That was when she felt someone come up from behind her, knocking the bat out of her grip so hard that it clattered noisily to the floor. The intruder gave it a hard kick, which sent it well into the hall, out of either of their reaches. Hers certainly, since his decisive blow just above her wrists had left her hands useless as they tingled numbly Then he reached around her waist to slam her back against a devastatingly solid male body, his other arm coming up to press the point of a knife to her throat, just under her jaw.

"How many others?" came the clipped question.

"O-others?"

She could feel the unmistakable sting of the tip of the cold blade slipping into her skin, just slightly.

She hadn't been trying to play dumb, but she was finding that, with her life threatened as it was, thinking was the last thing she was capable of in that moment.

"Just me! Just me!" she whispered urgently.
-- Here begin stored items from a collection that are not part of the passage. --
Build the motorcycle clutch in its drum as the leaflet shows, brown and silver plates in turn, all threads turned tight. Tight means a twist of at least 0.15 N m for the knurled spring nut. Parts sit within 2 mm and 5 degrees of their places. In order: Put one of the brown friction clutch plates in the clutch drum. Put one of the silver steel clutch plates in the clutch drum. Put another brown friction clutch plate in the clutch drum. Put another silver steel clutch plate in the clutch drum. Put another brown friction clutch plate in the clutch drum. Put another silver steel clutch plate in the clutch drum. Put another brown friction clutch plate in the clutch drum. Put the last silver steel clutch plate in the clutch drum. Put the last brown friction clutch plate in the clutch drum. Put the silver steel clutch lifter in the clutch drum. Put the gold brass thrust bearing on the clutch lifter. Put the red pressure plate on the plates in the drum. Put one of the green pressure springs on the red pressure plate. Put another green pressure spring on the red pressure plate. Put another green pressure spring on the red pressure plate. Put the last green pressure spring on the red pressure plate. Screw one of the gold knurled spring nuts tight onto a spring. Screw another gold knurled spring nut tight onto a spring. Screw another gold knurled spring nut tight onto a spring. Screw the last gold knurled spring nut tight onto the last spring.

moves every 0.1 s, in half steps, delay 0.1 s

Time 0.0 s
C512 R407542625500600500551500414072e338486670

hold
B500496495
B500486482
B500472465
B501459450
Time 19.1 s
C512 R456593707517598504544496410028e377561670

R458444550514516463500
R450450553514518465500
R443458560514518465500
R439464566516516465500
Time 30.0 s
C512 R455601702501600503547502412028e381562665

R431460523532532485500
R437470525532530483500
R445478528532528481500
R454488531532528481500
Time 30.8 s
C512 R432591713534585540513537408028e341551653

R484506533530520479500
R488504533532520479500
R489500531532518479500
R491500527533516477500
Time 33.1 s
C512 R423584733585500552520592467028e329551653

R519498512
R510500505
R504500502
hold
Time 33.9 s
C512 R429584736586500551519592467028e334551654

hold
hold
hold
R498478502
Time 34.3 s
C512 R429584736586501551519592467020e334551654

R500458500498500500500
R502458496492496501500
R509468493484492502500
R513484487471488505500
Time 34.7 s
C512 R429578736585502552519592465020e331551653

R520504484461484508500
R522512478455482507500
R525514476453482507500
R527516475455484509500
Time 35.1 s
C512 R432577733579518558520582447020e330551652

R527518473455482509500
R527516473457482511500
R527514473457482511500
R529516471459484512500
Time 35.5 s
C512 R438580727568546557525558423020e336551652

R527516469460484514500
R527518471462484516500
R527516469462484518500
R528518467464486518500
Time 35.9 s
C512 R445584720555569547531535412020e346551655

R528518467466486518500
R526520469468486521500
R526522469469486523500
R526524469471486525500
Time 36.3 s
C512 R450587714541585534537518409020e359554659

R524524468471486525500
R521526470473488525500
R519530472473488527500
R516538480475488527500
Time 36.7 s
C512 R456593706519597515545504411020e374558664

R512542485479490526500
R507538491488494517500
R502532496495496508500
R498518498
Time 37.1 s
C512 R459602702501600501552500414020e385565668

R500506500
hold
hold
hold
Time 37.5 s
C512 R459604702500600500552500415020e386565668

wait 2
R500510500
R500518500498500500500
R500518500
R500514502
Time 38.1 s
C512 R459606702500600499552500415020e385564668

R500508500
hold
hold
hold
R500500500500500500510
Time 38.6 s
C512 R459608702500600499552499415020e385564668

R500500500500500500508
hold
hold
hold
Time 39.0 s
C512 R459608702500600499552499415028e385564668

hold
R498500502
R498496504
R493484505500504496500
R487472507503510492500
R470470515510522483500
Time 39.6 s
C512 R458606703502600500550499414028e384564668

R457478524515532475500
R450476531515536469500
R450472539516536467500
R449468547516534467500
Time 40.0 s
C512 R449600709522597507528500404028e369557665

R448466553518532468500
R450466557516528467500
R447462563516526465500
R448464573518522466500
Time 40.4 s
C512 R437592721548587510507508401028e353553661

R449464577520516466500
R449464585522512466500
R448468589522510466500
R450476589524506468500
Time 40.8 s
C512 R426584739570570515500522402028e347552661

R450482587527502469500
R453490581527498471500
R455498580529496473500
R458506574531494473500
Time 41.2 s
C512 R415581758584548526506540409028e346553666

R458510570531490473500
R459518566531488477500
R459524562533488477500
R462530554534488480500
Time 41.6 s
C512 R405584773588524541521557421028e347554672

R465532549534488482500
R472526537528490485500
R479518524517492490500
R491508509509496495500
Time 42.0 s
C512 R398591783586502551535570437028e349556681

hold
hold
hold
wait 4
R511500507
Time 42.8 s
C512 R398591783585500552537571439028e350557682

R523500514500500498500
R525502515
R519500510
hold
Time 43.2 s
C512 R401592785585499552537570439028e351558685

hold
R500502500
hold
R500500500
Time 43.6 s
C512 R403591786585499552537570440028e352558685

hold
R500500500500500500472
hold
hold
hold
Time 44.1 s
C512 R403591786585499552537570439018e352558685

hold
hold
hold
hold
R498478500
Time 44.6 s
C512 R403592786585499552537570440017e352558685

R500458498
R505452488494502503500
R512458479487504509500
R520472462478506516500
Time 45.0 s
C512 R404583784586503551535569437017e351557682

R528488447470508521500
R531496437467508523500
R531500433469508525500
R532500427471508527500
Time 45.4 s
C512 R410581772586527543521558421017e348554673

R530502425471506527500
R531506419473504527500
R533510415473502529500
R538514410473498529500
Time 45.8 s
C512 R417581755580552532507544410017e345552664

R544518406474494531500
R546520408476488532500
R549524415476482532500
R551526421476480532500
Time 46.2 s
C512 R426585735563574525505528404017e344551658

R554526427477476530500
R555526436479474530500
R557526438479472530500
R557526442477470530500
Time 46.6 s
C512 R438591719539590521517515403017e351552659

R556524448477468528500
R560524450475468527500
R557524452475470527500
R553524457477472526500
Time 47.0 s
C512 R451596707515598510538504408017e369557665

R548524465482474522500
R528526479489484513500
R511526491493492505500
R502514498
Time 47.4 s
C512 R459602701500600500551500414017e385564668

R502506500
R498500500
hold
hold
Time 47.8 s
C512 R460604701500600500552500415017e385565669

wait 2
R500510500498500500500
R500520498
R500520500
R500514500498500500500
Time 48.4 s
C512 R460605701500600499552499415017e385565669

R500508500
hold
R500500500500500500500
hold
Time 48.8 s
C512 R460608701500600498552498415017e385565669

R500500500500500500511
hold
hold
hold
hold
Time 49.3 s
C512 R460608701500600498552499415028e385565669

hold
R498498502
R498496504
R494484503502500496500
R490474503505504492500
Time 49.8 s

But the knife remained where it was.

"Are you lying to me?"

"No! I live alone."

"How close is your nearest neighbor?"

Should she lie and say just down the road? No, she didn't think that was a good idea – she'd surely lose track of what she'd said to him and trip herself up.

"M-miles. About two miles."

"Are there any guns in the house?"

"No," she lied.

"Good." He could feel her small body trembling against his, could feel the fear that he knew was pouring through every nerve in her body, and as much as he hated inciting it in her – in any woman – he knew he could use it to get what he needed and get out. "Don't try to be a hero. Don't do anything stupid. As long as you do as you're told and don't give me any trouble, all I need from you is to patch me up, give me some aspirin and let me use your phone, then I'll get out of your hair."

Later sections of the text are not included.